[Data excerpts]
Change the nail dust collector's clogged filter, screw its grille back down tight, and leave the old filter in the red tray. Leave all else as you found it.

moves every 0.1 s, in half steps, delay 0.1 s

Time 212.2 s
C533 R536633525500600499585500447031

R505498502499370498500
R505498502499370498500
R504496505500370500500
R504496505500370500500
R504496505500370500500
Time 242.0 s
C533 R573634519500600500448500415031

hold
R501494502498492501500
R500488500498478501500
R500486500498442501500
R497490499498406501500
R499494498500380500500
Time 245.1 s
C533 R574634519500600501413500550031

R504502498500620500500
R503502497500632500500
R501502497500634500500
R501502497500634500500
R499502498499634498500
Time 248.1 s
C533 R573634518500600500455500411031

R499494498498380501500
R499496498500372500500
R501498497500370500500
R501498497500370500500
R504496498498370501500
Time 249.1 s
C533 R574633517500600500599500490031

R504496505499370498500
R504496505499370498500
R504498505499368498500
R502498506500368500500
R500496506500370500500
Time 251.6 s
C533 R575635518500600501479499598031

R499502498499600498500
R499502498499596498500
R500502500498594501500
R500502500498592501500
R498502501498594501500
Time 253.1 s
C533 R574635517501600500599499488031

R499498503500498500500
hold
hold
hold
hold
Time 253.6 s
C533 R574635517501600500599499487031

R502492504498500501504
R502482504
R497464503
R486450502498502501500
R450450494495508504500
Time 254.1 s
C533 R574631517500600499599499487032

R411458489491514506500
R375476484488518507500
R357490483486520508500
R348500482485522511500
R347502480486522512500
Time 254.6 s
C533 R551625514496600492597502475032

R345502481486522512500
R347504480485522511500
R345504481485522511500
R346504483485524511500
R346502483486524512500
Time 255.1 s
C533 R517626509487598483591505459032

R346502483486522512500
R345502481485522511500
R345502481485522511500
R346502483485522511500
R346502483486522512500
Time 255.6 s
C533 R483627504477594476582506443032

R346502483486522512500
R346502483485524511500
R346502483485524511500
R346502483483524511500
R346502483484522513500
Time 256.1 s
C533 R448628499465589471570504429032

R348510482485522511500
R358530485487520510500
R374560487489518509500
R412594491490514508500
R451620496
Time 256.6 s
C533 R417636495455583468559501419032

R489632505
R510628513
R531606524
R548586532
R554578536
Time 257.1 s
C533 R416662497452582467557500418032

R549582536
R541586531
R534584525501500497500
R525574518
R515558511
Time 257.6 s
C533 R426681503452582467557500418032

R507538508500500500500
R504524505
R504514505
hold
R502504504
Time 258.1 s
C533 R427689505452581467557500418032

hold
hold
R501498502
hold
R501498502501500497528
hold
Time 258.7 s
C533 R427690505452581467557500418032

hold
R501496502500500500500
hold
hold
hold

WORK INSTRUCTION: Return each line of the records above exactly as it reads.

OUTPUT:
Change the nail dust collector's clogged filter, screw its grille back down tight, and leave the old filter in the red tray. Leave all else as you found it.

moves every 0.1 s, in half steps, delay 0.1 s

Time 212.2 s
C533 R536633525500600499585500447031

R505498502499370498500
R505498502499370498500
R504496505500370500500
R504496505500370500500
R504496505500370500500
Time 242.0 s
C533 R573634519500600500448500415031

hold
R501494502498492501500
R500488500498478501500
R500486500498442501500
R497490499498406501500
R499494498500380500500
Time 245.1 s
C533 R574634519500600501413500550031

R504502498500620500500
R503502497500632500500
R501502497500634500500
R501502497500634500500
R499502498499634498500
Time 248.1 s
C533 R573634518500600500455500411031

R499494498498380501500
R499496498500372500500
R501498497500370500500
R501498497500370500500
R504496498498370501500
Time 249.1 s
C533 R574633517500600500599500490031

R504496505499370498500
R504496505499370498500
R504498505499368498500
R502498506500368500500
R500496506500370500500
Time 251.6 s
C533 R575635518500600501479499598031

R499502498499600498500
R499502498499596498500
R500502500498594501500
R500502500498592501500
R498502501498594501500
Time 253.1 s
C533 R574635517501600500599499488031

R499498503500498500500
hold
hold
hold
hold
Time 253.6 s
C533 R574635517501600500599499487031

R502492504498500501504
R502482504
R497464503
R486450502498502501500
R450450494495508504500
Time 254.1 s
C533 R574631517500600499599499487032

R411458489491514506500
R375476484488518507500
R357490483486520508500
R348500482485522511500
R347502480486522512500
Time 254.6 s
C533 R551625514496600492597502475032

R345502481486522512500
R347504480485522511500
R345504481485522511500
R346504483485524511500
R346502483486524512500
Time 255.1 s
C533 R517626509487598483591505459032

R346502483486522512500
R345502481485522511500
R345502481485522511500
R346502483485522511500
R346502483486522512500
Time 255.6 s
C533 R483627504477594476582506443032

R346502483486522512500
R346502483485524511500
R346502483485524511500
R346502483483524511500
R346502483484522513500
Time 256.1 s
C533 R448628499465589471570504429032

R348510482485522511500
R358530485487520510500
R374560487489518509500
R412594491490514508500
R451620496
Time 256.6 s
C533 R417636495455583468559501419032

R489632505
R510628513
R531606524
R548586532
R554578536
Time 257.1 s
C533 R416662497452582467557500418032

R549582536
R541586531
R534584525501500497500
R525574518
R515558511
Time 257.6 s
C533 R426681503452582467557500418032

R507538508500500500500
R504524505
R504514505
hold
R502504504
Time 258.1 s
C533 R427689505452581467557500418032

hold
hold
R501498502
hold
R501498502501500497528
hold
Time 258.7 s
C533 R427690505452581467557500418032

hold
R501496502500500500500
hold
hold
hold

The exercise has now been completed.